Do You Believe in British Miracles?

It was a true underdog story. Leicester City, a club which was in the second division of British soccer just two seasons ago, won the Premier League, Great Britain’s top soccer league, on Sunday, May 8. Just a season ago, the team ended the season a measly six points above the relegation zone, which consists of the three teams at the very bottom of the league that  get relegated to the second division the next season.

At the beginning of the season, the odds of Leicester winning the Premier league this year were placed at 5000 to 1, and yet, here it is, champions of England. What’s more amazing about this feat is the sheer difference in finances between Leicester and the other top leagues in Britain. Leicester spends far less than competitors, and it employs a system related to Sabermetrics, in which they spend smaller amounts of money based on scoring value and statistics, rather than scout determined levels of talent. Leicester’s success proves that pumping money into a team is not always the answer.

The summer is the time for change, when the big teams are looking for that extra player to tilt the title in their favor and other clubs are searching for solutions to the deficiencies of the current squad. There are two transfer windows, one beginning on July 1 and closing on September 1, and the other beginning on January 1 and closing on February 1. During the summer, Leicester invested  £38 million ($54 million) on new players. That sounds like a significant sum of money, but it is roughly half the summer expenditures of Chelsea, last year’s champions, who currently sit ninth in the league, 29 points behind Leicester. Chelsea spent some £68 million ($98 million) on new players, and yet when they faced Leicester back in December, Leicester prevailed, 2-1. In the January transfer, Leicester added one new player to their squad on a free transfer. Manchester City, a contender for the title up until a couple weeks ago, spent over £150 million ($216 million)  on new players during the off-season. Leicester prevailed 3-1 in its most recent encounter with Manchester City.

The value difference between Leicester and its competitors is equally incredible. The average market value of a Manchester City player is nearly £16 million ($23 million) compared to the meager £4 million ($5.77 million) at Leicester. Leicester ranks twelfth in the league in average market value per player, behind teams like Newcastle and Everton, who did not even make the top ten in the league table Too often, money guarantees success in professional sports.

There was concern that because of Leicester’s lack of depth it would be unable to hold its top spot in the Premier League. What this Leicester City team had was the hunger and desire to prove everyone wrong and win the title. It had a coach who was constantly optimistic. It had fans that didn’t boo them if they lost a game or put up banners denouncing their captains.

Everyone was behind Leicester, and that is what made them a success. A team like Chelsea can have an owner with over ten billion dollars, but it means nothing if they hire a fickle coach like José Mourinho or if they have a player like Eden Hazard who loses all desire to play for his team.
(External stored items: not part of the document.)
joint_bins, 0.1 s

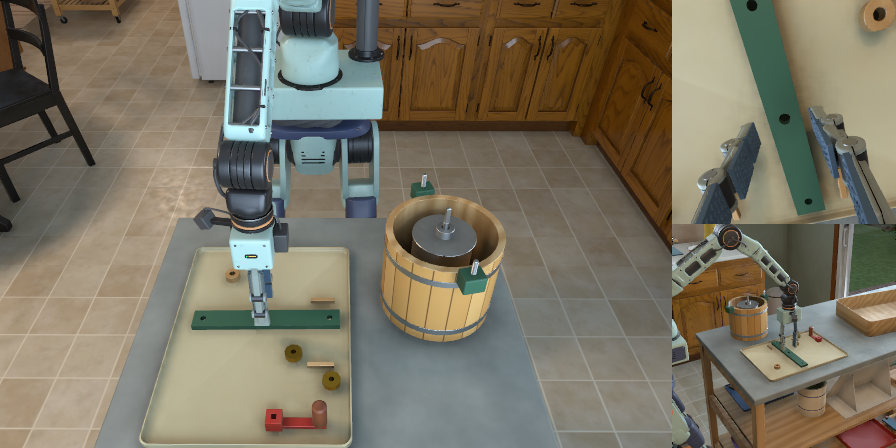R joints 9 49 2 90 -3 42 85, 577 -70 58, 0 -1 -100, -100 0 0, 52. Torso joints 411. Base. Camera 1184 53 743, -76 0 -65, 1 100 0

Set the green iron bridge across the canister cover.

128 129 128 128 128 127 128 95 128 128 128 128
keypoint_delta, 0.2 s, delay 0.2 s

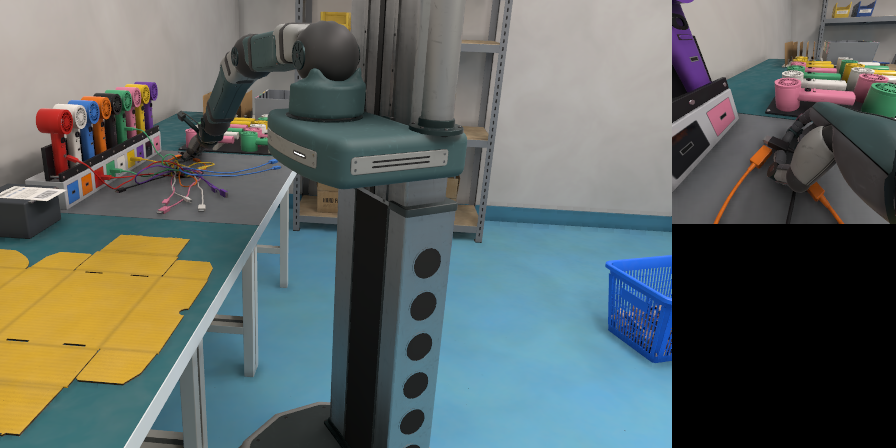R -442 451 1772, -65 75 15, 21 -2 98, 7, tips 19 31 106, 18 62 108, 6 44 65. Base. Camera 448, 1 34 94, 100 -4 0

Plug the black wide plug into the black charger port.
Atletico Madrid is proving this in La Liga, the Spanish soccer league with the undisputed two best teams in the world: Barcelona and Real Madrid. Atletico Madrid, a team with a squad value half the size of the other two teams’, is leading La Liga.

Without spending exorbitant sums of money, Leicester concentrated on a different style of play. It almost always scored on transition opportunities. It controlled the ball well. And, it applied an adaptation of Moneyball (Sabermetrics) to the sport of soccer, identifying undervalued players and acquiring them cheaply.

In a sport run by Russian business tycoons and members of the ruling family of Abu Dhabi, watching a team like Leicester go against all odds and pull off the impossible is a breath of fresh air.

It proved that no matter how much money you can pump into a team, if there is no desire and no hunger to win, it is all just a waste.